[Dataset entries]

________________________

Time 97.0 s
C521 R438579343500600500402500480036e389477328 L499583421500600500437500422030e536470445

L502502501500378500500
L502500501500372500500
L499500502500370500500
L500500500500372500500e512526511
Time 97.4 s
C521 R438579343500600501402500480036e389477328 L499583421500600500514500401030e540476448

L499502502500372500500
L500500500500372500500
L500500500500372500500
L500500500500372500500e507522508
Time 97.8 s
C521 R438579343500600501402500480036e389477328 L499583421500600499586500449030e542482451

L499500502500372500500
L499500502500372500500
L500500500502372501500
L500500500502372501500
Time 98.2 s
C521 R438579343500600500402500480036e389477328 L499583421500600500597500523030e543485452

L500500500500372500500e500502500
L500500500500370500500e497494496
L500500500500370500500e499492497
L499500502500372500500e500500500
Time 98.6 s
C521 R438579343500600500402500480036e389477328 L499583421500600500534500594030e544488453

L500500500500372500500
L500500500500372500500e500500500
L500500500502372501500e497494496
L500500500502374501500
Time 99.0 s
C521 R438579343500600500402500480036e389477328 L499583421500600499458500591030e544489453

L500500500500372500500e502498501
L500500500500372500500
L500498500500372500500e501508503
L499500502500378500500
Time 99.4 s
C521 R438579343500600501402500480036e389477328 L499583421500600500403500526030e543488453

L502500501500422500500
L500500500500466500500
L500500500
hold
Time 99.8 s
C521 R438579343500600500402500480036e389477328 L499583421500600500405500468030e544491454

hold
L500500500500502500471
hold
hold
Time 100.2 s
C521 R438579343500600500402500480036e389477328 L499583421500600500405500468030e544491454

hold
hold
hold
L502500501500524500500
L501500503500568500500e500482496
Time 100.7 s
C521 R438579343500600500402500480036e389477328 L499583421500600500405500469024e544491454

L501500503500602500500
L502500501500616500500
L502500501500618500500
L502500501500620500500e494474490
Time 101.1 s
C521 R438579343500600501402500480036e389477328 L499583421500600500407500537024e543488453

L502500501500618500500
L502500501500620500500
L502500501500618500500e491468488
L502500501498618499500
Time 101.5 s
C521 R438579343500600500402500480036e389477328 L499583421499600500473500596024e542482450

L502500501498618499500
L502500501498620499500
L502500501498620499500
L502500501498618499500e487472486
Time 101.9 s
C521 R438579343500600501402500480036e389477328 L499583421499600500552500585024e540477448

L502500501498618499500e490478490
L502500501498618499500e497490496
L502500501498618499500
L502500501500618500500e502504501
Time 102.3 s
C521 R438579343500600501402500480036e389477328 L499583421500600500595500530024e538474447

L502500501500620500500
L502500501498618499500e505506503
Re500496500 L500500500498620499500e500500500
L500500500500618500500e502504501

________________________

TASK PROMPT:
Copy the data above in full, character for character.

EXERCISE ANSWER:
Time 97.0 s
C521 R438579343500600500402500480036e389477328 L499583421500600500437500422030e536470445

L502502501500378500500
L502500501500372500500
L499500502500370500500
L500500500500372500500e512526511
Time 97.4 s
C521 R438579343500600501402500480036e389477328 L499583421500600500514500401030e540476448

L499502502500372500500
L500500500500372500500
L500500500500372500500
L500500500500372500500e507522508
Time 97.8 s
C521 R438579343500600501402500480036e389477328 L499583421500600499586500449030e542482451

L499500502500372500500
L499500502500372500500
L500500500502372501500
L500500500502372501500
Time 98.2 s
C521 R438579343500600500402500480036e389477328 L499583421500600500597500523030e543485452

L500500500500372500500e500502500
L500500500500370500500e497494496
L500500500500370500500e499492497
L499500502500372500500e500500500
Time 98.6 s
C521 R438579343500600500402500480036e389477328 L499583421500600500534500594030e544488453

L500500500500372500500
L500500500500372500500e500500500
L500500500502372501500e497494496
L500500500502374501500
Time 99.0 s
C521 R438579343500600500402500480036e389477328 L499583421500600499458500591030e544489453

L500500500500372500500e502498501
L500500500500372500500
L500498500500372500500e501508503
L499500502500378500500
Time 99.4 s
C521 R438579343500600501402500480036e389477328 L499583421500600500403500526030e543488453

L502500501500422500500
L500500500500466500500
L500500500
hold
Time 99.8 s
C521 R438579343500600500402500480036e389477328 L499583421500600500405500468030e544491454

hold
L500500500500502500471
hold
hold
Time 100.2 s
C521 R438579343500600500402500480036e389477328 L499583421500600500405500468030e544491454

hold
hold
hold
L502500501500524500500
L501500503500568500500e500482496
Time 100.7 s
C521 R438579343500600500402500480036e389477328 L499583421500600500405500469024e544491454

L501500503500602500500
L502500501500616500500
L502500501500618500500
L502500501500620500500e494474490
Time 101.1 s
C521 R438579343500600501402500480036e389477328 L499583421500600500407500537024e543488453

L502500501500618500500
L502500501500620500500
L502500501500618500500e491468488
L502500501498618499500
Time 101.5 s
C521 R438579343500600500402500480036e389477328 L499583421499600500473500596024e542482450

L502500501498618499500
L502500501498620499500
L502500501498620499500
L502500501498618499500e487472486
Time 101.9 s
C521 R438579343500600501402500480036e389477328 L499583421499600500552500585024e540477448

L502500501498618499500e490478490
L502500501498618499500e497490496
L502500501498618499500
L502500501500618500500e502504501
Time 102.3 s
C521 R438579343500600501402500480036e389477328 L499583421500600500595500530024e538474447

L502500501500620500500
L502500501498618499500e505506503
Re500496500 L500500500498620499500e500500500
L500500500500618500500e502504501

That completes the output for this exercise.